This GitHub page consists of the dataset and implementation of our paper "What is your favorite gender MLM?: Gender Bias Evaluation in Multilingual Masked Language Models." Our work distinguishes itself from other works through its unique features and characteristics such as:
Strengths
- It provides a multi-lingual gender lexicon in English, German, Spanish, Portuguese, and Chinese.
- It evaluates the gender bias of language models on any corpus in these five languages.
- The evaluation corpus and the language model can be easily altered to assess gender bias.
- Multilingual Gender Lexicon
- MGL in five languages, English, German, Spanish, Portuguese, and Chinese are within "eval_words" folder in the repository.
- Encoded as a pickle file, each file is classified with respect to gender and language.
- In generating the pairs of sentences for evaluating gender bias of language models, each file is required as input.
- Lexicon_based and Model_based Sentence Extraction
- Given this MGL from eval_words folder, lexicon_based and model_based sentence extraction is conducted through "extract.py" file.
- Within this file, one can change the evaluation corpus by modifying the arguments of this Python file.
- The required arguments to pass are the language of the corpus(model), the male gender lexicon, the female gender lexicon, and the corpus.

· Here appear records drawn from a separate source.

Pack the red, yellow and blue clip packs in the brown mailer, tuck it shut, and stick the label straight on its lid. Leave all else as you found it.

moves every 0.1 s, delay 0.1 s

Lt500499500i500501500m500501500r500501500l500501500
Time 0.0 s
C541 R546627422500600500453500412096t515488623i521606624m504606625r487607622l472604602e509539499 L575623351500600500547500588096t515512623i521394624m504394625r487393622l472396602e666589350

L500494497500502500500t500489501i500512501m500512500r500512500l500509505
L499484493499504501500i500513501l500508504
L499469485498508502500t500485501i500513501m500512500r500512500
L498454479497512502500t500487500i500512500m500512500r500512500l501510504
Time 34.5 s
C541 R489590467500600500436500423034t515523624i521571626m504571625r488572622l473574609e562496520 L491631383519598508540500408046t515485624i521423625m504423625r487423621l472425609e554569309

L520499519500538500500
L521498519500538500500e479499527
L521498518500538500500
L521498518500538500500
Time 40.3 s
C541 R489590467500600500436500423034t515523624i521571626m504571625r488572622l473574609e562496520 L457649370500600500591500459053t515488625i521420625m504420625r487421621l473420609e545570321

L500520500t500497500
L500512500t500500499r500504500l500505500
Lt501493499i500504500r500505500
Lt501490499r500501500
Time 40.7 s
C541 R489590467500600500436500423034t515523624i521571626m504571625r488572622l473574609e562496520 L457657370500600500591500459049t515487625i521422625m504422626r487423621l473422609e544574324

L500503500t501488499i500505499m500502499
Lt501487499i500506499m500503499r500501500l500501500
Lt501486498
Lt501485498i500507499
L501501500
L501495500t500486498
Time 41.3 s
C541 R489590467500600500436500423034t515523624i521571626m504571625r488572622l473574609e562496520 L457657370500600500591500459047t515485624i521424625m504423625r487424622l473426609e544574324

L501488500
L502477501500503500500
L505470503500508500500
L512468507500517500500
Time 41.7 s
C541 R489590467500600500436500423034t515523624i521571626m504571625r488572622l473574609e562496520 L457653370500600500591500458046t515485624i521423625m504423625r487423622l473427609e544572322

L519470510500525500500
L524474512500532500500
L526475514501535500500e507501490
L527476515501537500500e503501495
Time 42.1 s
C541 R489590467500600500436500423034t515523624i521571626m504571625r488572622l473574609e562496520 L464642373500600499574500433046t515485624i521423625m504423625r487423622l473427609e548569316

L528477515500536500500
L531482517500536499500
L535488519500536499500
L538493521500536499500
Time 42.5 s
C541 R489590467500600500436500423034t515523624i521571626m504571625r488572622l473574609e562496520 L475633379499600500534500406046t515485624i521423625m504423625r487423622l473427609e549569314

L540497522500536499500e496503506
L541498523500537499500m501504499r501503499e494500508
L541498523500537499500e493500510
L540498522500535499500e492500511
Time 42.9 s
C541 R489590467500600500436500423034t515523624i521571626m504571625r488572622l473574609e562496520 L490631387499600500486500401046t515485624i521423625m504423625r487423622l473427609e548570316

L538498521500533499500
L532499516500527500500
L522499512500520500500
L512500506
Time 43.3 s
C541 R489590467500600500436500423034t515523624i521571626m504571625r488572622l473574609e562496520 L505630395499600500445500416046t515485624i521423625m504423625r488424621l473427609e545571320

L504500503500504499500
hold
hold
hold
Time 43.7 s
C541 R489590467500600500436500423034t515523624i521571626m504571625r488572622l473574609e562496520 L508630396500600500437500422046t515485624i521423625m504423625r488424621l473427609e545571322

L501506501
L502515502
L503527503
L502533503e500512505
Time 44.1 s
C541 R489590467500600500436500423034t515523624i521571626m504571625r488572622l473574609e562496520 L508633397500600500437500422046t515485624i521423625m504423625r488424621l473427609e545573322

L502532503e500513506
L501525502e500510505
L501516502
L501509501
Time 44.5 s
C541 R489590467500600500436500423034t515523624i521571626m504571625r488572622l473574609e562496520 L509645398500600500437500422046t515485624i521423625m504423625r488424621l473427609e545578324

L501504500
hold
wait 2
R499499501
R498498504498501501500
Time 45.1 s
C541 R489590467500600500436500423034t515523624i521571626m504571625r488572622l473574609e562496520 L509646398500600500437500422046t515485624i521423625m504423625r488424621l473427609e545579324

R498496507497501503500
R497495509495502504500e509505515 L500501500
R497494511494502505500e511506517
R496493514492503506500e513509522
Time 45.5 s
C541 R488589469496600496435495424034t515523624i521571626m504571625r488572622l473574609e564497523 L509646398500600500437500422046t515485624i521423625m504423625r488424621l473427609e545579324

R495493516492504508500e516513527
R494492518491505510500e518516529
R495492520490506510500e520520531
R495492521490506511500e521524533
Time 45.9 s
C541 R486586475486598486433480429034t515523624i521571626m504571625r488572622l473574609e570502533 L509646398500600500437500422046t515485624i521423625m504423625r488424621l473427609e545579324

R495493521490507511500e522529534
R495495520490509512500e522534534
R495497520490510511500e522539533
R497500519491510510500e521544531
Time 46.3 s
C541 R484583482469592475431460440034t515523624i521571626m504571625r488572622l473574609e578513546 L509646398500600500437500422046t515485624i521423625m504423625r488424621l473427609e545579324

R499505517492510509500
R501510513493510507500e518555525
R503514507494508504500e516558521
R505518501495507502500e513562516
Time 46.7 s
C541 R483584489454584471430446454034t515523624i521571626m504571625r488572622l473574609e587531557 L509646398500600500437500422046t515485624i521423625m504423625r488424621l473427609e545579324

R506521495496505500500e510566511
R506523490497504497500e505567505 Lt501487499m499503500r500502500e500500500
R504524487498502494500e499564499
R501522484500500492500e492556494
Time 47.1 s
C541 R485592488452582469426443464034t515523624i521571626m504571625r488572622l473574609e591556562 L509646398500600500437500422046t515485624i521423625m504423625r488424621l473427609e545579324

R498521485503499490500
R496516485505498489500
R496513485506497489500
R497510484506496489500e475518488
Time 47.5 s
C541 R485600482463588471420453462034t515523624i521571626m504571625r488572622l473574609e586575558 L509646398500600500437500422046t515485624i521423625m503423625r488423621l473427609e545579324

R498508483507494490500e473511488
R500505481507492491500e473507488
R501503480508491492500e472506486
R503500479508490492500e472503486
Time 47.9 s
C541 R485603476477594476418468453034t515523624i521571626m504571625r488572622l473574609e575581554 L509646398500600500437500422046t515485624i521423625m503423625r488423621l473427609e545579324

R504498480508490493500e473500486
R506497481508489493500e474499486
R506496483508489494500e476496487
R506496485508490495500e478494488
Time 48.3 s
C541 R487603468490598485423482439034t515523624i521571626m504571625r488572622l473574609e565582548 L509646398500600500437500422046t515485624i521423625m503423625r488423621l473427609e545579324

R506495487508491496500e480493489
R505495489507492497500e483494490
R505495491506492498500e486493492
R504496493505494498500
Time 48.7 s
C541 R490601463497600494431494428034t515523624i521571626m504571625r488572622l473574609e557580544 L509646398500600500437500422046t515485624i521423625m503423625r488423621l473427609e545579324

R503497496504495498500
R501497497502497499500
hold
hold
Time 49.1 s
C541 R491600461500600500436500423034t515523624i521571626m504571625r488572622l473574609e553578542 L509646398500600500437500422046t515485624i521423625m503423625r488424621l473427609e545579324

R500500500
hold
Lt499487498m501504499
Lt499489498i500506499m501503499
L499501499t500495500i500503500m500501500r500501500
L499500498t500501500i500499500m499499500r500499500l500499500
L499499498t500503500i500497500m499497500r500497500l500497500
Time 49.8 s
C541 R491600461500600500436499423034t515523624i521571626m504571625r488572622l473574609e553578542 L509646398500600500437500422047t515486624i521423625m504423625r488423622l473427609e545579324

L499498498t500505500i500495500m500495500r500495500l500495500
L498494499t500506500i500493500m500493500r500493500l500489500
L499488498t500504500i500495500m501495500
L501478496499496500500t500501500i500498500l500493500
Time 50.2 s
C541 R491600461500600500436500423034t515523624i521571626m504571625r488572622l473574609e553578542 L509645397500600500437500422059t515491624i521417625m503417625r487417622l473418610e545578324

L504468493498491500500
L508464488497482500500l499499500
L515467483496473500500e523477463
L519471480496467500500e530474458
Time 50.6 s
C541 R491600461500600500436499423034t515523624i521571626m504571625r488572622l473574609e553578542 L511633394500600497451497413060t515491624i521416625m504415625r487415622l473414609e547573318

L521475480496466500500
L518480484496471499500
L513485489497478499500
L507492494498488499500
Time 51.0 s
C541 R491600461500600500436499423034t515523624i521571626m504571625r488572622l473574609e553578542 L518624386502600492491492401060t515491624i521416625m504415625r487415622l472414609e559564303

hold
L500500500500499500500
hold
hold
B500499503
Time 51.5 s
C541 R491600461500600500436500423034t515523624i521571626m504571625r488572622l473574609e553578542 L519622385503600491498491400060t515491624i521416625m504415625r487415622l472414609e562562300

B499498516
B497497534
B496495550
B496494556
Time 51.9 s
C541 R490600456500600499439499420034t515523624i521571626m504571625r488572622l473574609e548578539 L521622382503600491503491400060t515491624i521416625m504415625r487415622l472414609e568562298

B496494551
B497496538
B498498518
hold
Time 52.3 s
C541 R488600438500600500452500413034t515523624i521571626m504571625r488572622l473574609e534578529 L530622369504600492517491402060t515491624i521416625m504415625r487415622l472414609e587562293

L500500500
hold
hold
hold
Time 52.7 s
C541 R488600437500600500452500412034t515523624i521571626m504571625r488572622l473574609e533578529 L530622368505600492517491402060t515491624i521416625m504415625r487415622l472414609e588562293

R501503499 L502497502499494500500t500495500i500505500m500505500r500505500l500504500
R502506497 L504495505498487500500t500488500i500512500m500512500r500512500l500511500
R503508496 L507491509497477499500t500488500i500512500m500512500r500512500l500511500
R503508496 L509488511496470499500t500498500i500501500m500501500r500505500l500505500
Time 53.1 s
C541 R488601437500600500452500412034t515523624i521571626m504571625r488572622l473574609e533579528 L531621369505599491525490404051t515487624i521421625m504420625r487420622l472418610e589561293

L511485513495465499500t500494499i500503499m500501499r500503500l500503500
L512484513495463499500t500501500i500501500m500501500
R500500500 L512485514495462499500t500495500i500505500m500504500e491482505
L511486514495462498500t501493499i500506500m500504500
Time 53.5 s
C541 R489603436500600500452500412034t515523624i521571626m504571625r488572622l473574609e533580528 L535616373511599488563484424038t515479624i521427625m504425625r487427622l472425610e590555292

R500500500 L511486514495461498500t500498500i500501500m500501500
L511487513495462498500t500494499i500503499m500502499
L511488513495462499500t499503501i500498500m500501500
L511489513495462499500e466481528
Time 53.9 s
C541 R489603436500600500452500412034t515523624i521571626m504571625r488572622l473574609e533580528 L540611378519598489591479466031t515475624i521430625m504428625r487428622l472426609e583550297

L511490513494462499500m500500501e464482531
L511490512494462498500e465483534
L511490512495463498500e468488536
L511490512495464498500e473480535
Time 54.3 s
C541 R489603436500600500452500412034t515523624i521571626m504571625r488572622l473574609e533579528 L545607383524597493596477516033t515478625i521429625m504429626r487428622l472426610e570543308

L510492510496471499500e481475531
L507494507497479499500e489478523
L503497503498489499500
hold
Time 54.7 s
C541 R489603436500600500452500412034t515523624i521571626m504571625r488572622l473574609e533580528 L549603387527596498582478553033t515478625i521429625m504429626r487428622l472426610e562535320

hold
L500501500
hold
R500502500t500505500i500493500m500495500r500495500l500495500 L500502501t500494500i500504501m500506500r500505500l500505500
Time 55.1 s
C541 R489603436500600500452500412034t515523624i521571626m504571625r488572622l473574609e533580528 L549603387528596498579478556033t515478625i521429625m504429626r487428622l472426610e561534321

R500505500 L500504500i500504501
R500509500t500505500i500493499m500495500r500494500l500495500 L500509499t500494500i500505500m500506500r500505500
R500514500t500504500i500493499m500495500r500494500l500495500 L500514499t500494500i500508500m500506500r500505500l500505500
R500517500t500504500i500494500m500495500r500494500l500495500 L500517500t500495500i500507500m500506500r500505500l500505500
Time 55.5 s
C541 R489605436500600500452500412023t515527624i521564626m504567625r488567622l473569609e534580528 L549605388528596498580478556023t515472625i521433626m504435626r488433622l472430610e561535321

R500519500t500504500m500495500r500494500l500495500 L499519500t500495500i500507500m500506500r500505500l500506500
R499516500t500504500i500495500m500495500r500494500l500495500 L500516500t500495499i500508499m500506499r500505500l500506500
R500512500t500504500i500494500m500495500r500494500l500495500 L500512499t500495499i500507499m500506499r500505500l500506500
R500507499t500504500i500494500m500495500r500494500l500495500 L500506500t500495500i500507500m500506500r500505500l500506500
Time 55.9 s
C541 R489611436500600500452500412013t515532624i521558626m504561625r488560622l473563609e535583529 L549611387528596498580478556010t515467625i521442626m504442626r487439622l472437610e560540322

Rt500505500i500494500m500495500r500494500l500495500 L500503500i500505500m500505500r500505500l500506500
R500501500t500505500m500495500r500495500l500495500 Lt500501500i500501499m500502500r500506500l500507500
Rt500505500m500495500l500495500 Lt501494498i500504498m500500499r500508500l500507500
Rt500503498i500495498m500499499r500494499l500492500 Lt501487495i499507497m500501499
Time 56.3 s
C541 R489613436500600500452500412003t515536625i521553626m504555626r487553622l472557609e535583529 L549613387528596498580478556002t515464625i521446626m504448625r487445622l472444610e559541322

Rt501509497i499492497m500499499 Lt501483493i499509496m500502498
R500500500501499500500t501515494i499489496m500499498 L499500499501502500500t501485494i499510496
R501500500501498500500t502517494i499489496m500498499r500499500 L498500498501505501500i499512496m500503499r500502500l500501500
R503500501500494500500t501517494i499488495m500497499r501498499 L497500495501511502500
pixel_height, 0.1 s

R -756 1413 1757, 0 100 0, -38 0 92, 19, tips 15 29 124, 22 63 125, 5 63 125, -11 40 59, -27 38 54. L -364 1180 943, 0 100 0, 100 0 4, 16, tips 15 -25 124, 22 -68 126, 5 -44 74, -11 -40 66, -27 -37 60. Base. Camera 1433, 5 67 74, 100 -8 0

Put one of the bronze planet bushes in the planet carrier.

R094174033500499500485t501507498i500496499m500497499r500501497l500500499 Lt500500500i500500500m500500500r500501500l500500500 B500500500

- This file first tokenizes the corpus, extracts the sentences containing the gendered word, generates the sentences, and writes the sentences in pickle format.
- One can also use Jupyter Notebook to make the sentence that is shown in "extraction_chn.ipynb" file.
- An illustration of how this pipeline works is shown in the main function of "extract.py" file.
- Multilingual Bias Evaluation Metrics
- Using the sentences, Strict Bias Metrics that quantify gender bias of language models can be evaluated in "MBE_Calculation.ipynb" file.
- With the size of our corpus being approximately 30,000 sentences for each language, our evaluation for each language took less than 10 minutes for each language.